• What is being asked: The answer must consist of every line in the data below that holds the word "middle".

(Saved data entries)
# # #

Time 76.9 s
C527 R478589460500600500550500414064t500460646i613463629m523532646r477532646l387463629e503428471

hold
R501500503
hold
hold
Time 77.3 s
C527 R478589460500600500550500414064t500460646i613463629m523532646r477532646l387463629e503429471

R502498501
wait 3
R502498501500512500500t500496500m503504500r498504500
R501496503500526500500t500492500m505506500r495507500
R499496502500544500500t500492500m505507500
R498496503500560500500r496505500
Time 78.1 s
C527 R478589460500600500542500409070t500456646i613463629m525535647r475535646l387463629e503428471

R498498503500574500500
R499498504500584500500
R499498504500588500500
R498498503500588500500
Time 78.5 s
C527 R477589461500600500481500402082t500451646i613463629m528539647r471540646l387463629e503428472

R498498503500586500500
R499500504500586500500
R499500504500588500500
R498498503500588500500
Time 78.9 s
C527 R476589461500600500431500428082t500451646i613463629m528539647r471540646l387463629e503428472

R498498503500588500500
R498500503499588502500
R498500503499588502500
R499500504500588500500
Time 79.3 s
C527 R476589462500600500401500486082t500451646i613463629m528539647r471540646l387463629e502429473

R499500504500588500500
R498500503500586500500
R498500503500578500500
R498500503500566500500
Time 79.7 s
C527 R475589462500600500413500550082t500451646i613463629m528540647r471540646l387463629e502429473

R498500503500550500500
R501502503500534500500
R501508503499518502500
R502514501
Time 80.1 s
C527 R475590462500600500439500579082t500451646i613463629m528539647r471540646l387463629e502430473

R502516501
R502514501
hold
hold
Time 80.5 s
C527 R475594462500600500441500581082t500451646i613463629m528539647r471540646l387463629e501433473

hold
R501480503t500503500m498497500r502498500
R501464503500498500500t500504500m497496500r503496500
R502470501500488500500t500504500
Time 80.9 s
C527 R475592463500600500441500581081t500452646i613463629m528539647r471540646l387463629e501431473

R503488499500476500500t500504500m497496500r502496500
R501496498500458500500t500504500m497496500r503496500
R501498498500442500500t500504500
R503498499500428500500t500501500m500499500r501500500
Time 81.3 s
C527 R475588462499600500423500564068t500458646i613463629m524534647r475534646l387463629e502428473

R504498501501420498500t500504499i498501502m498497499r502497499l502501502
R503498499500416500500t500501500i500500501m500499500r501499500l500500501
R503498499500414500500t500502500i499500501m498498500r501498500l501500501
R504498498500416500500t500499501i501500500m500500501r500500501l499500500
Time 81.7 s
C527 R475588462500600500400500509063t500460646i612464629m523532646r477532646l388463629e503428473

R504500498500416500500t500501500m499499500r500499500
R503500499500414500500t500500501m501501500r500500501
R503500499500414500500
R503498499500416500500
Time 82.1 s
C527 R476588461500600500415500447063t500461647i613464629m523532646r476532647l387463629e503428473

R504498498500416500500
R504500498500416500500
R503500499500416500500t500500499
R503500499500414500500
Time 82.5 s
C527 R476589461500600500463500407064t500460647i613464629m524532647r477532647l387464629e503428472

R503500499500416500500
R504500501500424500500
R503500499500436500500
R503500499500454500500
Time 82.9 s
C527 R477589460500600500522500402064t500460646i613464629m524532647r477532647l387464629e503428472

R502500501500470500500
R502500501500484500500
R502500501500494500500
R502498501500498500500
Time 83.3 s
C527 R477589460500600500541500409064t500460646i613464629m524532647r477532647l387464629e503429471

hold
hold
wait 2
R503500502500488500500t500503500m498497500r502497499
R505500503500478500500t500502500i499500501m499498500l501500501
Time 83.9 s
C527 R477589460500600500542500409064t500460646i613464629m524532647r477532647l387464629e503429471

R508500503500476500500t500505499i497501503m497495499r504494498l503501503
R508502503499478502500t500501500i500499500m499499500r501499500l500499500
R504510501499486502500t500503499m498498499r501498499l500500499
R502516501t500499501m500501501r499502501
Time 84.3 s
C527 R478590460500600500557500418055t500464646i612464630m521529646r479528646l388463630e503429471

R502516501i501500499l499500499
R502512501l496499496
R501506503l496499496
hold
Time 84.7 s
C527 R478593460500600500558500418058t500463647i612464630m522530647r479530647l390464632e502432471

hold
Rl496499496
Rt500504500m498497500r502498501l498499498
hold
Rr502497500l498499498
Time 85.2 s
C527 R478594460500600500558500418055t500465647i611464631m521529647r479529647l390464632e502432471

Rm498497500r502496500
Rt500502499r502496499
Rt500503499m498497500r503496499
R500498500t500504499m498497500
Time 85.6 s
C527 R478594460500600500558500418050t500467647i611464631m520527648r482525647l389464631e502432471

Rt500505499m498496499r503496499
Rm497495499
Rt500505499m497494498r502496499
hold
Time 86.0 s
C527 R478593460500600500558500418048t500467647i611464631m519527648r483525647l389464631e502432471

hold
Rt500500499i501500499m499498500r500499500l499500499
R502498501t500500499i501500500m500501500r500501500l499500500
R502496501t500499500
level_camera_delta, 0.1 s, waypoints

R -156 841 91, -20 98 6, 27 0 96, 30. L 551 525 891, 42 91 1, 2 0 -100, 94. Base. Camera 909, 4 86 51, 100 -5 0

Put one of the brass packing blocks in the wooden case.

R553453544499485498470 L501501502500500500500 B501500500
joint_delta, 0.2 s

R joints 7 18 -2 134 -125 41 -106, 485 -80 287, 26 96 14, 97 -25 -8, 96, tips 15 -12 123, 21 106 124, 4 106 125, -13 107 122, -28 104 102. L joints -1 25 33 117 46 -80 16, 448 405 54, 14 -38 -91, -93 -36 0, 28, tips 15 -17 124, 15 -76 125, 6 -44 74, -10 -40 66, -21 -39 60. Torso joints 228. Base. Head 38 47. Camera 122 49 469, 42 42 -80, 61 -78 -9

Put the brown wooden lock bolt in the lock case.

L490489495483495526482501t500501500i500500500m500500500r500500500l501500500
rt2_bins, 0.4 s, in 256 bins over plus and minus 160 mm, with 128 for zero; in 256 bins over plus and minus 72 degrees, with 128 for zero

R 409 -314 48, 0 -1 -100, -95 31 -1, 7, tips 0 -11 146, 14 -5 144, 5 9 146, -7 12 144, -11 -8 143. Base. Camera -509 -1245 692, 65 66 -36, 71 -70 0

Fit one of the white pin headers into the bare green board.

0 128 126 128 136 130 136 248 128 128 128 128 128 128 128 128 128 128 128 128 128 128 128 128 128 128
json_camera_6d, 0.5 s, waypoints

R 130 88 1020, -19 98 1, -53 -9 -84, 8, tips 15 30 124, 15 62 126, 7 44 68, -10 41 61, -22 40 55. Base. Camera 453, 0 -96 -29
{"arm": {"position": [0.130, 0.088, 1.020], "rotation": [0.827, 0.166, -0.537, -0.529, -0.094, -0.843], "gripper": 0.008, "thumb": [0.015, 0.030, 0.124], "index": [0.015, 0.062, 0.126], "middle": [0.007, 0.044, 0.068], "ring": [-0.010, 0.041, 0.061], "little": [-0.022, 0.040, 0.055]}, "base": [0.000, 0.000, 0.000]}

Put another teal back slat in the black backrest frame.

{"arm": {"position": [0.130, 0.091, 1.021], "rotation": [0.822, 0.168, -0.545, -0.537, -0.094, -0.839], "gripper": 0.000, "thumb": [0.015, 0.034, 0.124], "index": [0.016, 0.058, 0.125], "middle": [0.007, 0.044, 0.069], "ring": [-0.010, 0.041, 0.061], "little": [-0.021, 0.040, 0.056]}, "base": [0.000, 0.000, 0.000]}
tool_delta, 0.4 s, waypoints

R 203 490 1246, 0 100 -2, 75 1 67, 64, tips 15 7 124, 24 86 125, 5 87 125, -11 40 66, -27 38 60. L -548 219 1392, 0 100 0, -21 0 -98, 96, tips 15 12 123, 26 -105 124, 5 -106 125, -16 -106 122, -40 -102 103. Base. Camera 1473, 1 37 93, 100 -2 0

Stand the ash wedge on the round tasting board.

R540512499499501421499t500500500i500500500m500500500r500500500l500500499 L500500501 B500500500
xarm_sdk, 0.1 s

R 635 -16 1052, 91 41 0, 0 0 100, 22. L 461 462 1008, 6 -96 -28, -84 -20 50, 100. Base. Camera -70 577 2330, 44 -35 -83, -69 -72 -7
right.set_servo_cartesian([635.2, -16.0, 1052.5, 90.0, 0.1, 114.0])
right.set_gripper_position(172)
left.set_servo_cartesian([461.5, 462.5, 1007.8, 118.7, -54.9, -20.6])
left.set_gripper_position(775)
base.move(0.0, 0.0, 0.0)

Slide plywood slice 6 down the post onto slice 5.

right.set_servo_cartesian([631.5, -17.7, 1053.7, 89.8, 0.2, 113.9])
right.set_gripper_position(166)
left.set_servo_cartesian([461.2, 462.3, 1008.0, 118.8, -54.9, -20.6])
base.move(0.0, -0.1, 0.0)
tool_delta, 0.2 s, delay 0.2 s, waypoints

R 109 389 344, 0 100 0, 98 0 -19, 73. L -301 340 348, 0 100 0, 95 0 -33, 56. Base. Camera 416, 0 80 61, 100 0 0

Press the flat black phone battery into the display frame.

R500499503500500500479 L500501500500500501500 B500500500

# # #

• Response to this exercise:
{"arm": {"position": [0.130, 0.088, 1.020], "rotation": [0.827, 0.166, -0.537, -0.529, -0.094, -0.843], "gripper": 0.008, "thumb": [0.015, 0.030, 0.124], "index": [0.015, 0.062, 0.126], "middle": [0.007, 0.044, 0.068], "ring": [-0.010, 0.041, 0.061], "little": [-0.022, 0.040, 0.055]}, "base": [0.000, 0.000, 0.000]}
{"arm": {"position": [0.130, 0.091, 1.021], "rotation": [0.822, 0.168, -0.545, -0.537, -0.094, -0.839], "gripper": 0.000, "thumb": [0.015, 0.034, 0.124], "index": [0.016, 0.058, 0.125], "middle": [0.007, 0.044, 0.069], "ring": [-0.010, 0.041, 0.061], "little": [-0.021, 0.040, 0.056]}, "base": [0.000, 0.000, 0.000]}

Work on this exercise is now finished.